10. Die Anordnung des vorliegenden Ausreisegewahrsams steht gem. § 62b Abs. 1 Satz 1 AufenthG im Ermessen des Gerichts. Bei Erlass der vorliegenden Entscheidung hat das Gericht das staatliche Interesse an der zügigen Durchführung der Abschiebung gegen das Freiheitsgrundrecht des Betroffenen abgewogen. Hierbei wurde insbesondere gesehen, dass der Freiheitsentzug nur für wenige Tage ausgesprochen wurde und dass der Betroffene bereits seit Jahren seiner Ausreiseverpflichtung nicht nachkommt.

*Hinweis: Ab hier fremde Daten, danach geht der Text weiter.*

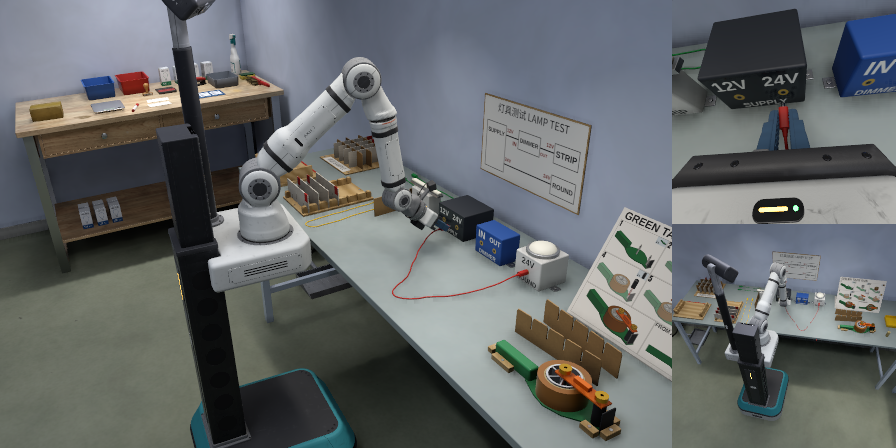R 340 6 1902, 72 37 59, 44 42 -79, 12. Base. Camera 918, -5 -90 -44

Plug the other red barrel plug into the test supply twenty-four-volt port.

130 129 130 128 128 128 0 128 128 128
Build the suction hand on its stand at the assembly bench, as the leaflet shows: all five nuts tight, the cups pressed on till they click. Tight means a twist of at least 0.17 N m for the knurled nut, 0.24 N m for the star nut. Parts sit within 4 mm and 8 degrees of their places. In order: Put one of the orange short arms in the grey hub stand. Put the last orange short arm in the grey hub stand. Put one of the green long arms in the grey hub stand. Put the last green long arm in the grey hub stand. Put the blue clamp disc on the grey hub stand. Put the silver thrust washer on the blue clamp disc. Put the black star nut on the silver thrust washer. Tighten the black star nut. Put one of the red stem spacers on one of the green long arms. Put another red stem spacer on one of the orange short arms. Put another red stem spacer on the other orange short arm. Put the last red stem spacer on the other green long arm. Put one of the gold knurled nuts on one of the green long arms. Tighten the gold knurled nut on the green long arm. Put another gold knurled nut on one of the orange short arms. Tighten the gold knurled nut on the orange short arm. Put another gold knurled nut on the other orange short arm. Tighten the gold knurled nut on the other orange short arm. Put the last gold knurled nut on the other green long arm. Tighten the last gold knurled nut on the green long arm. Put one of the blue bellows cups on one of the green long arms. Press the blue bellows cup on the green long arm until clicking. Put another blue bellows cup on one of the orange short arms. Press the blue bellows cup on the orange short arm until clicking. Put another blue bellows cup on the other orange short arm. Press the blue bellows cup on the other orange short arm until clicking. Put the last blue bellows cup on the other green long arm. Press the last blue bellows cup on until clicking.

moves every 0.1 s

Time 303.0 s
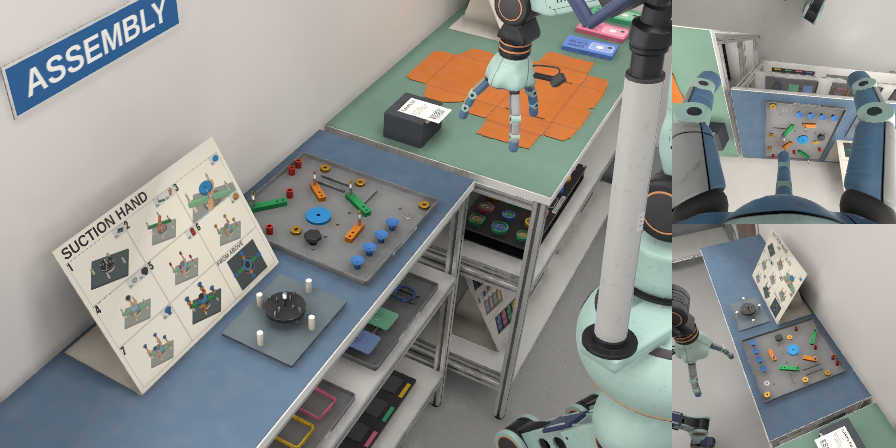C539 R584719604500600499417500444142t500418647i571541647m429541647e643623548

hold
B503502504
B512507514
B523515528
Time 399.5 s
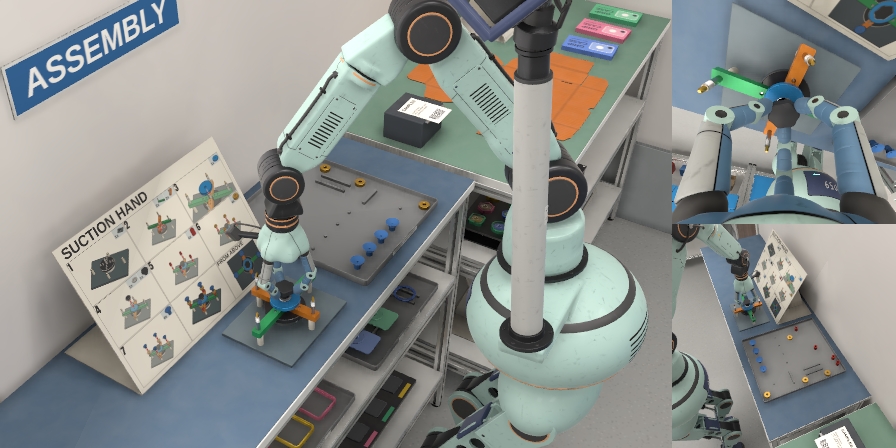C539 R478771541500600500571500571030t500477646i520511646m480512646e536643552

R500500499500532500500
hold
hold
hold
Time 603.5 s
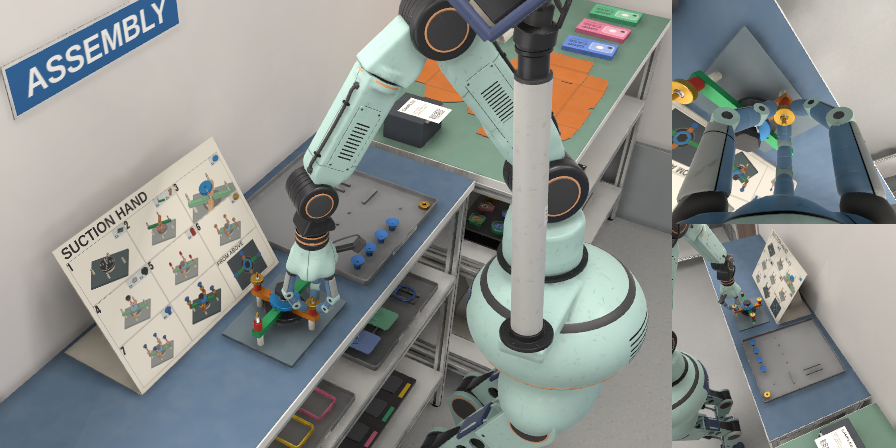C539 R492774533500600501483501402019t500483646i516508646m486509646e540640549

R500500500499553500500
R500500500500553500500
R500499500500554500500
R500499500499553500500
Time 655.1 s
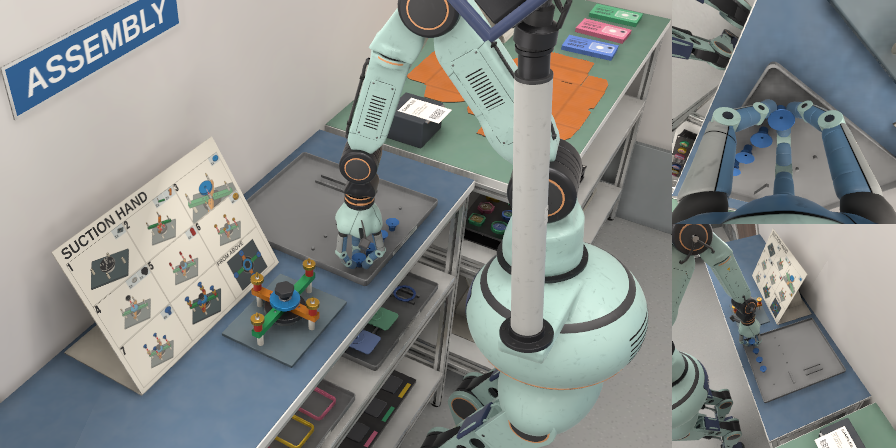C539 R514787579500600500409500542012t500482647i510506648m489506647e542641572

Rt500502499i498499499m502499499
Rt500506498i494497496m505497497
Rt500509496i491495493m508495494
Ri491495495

11. Gem. §§ 62b Abs. 3 iVm. 62 Abs. 1 AufenthG ist die Anordnung des Ausreisegewahrsams zum Zwecke der gebotenen Ausreise geeignet, erforderlich sowie angemessen und damit im Ergebnis verhältnismäßig. Die Ausreise ist auch tatsächlich durchführbar. Schließlich ist kein milderes Mittel ersichtlich, um die Ausreisepflicht des Betroffenen durchzusetzen.
12. Der Ausreisegewahrsam wird nach Angaben der zuständigen Behörde gem. § 62b Abs. 2 AufenthG in der Abschiebehaftanstalt Darmstadt-Eberstadt erfolgen und damit in einer Unterkunft, von der die Ausreise des Betroffenen ohne Zurücklegen einer größeren Entfernung zum Abreiseflughafen Frankfurt a.M. möglich ist, vollzogen.
III.
Das Verfahren beruht auf den §§ 417, 416, 420, 38, 41 FamFG, welche gemäß § 106 Abs. 2 AufenthG auf den vorliegenden Abschiebehaftfall anwendbar sind.
IV.
Die sofortige Wirksamkeit der Anordnung ist erforderlich, da aufgrund des bisherigen Verhaltens des Betroffenen anzunehmen ist, dass dieser sich der Abschiebung entziehen wird. Rechtsgrundlage für die Anordnung der sofortigen Wirksamkeit der Entscheidung ist § 422 Abs. 2 FamFG.
V.
Die Kostenentscheidung beruht auf §§ 80 Abs. 1, 81 Abs. 1 FamFG i.V.m. §§ 1 Abs. 1, 3 Abs. 2, 23 Nr. 15 GNotKG i.Vm. Nr. 15212 Nr. 4 VV GNotKG. Da gegen den Betroffenen der Ausreisegewahrsam angeordnet wurde, waren ihm nach billigem Ermessen die Kosten des Verfahrens aufzuerlegen. Weiter entspricht es mit Blick auf die wirtschaftlichen Verhältnisse des Betroffenen billigem Ermessen, nach § 81 Abs. 1 S. 2 FamFG von der Erhebung der Dolmetscherkosten abzusehen.